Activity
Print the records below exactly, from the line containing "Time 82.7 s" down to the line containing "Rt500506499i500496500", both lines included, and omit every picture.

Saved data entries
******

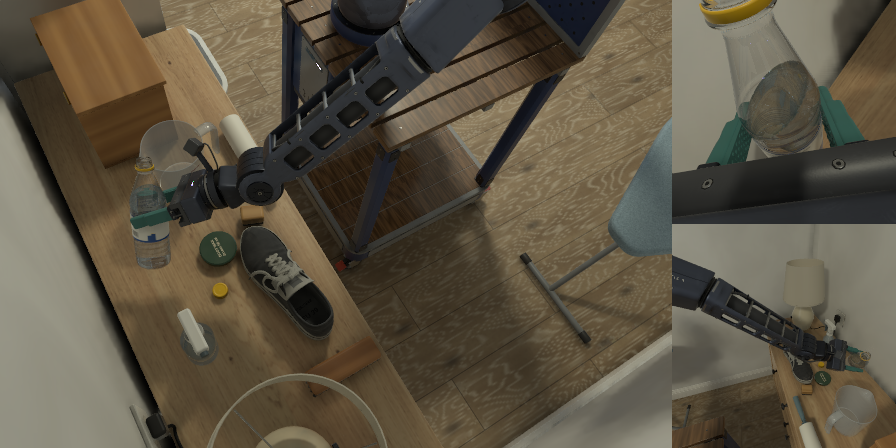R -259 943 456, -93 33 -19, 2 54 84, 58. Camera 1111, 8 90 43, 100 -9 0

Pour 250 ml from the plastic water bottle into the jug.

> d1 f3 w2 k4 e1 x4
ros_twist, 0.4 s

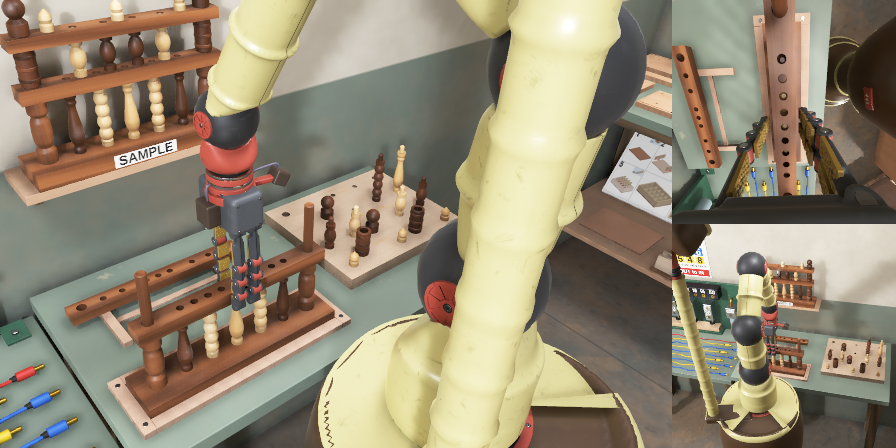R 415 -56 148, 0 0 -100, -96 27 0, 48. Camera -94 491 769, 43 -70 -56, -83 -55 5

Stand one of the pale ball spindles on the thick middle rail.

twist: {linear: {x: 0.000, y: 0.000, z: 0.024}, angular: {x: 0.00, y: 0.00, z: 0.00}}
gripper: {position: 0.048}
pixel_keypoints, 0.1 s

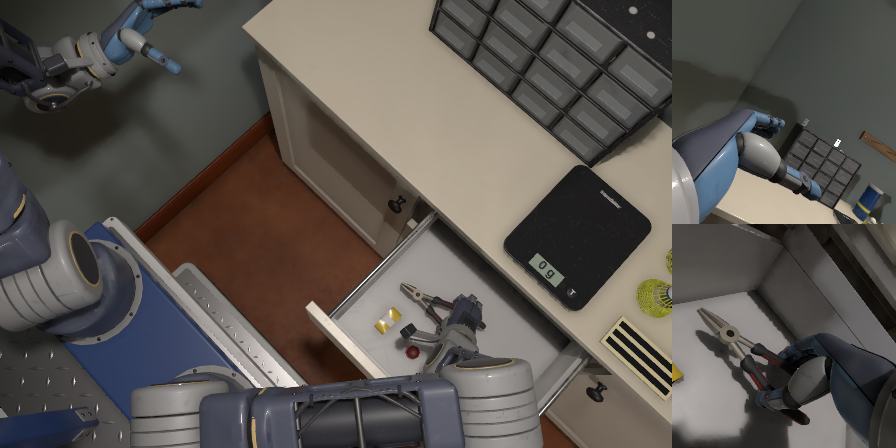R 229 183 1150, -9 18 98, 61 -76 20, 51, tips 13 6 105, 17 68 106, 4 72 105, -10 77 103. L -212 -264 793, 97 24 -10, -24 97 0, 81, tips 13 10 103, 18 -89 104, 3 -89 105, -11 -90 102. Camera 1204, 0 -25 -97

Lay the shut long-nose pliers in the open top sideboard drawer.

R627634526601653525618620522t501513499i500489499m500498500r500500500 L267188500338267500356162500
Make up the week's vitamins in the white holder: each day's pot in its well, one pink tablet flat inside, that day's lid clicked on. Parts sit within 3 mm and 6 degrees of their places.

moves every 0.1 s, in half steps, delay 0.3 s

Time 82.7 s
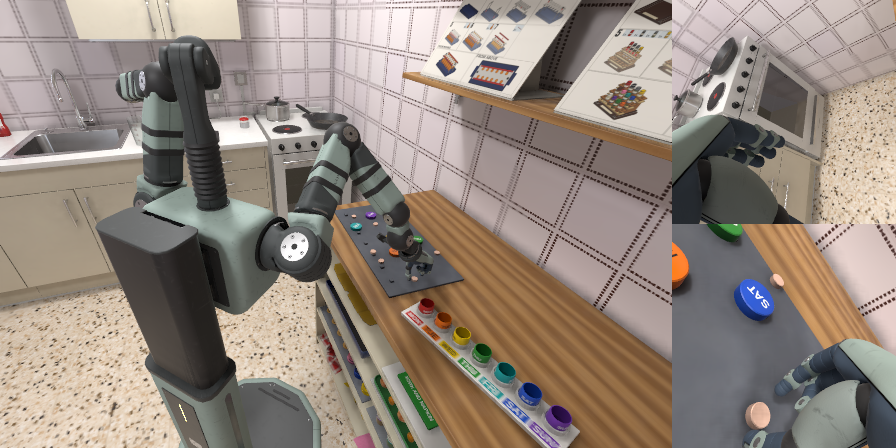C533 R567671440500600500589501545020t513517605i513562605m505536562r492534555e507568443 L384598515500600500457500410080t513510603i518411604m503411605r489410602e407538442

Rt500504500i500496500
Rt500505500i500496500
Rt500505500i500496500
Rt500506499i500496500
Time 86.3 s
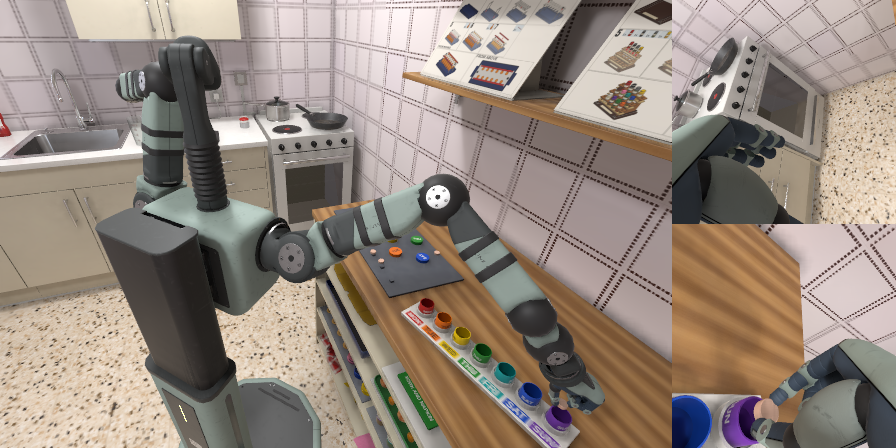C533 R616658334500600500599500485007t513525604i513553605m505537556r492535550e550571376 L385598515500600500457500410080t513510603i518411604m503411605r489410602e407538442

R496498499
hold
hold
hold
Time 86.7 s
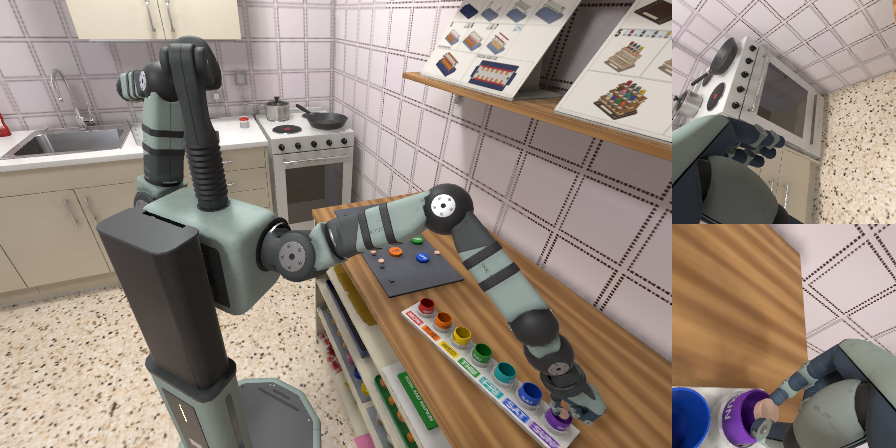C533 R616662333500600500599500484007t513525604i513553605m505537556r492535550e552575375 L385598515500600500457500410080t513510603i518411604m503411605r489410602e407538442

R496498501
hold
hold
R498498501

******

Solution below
Time 82.7 s
C533 R567671440500600500589501545020t513517605i513562605m505536562r492534555e507568443 L384598515500600500457500410080t513510603i518411604m503411605r489410602e407538442

Rt500504500i500496500
Rt500505500i500496500
Rt500505500i500496500
Rt500506499i500496500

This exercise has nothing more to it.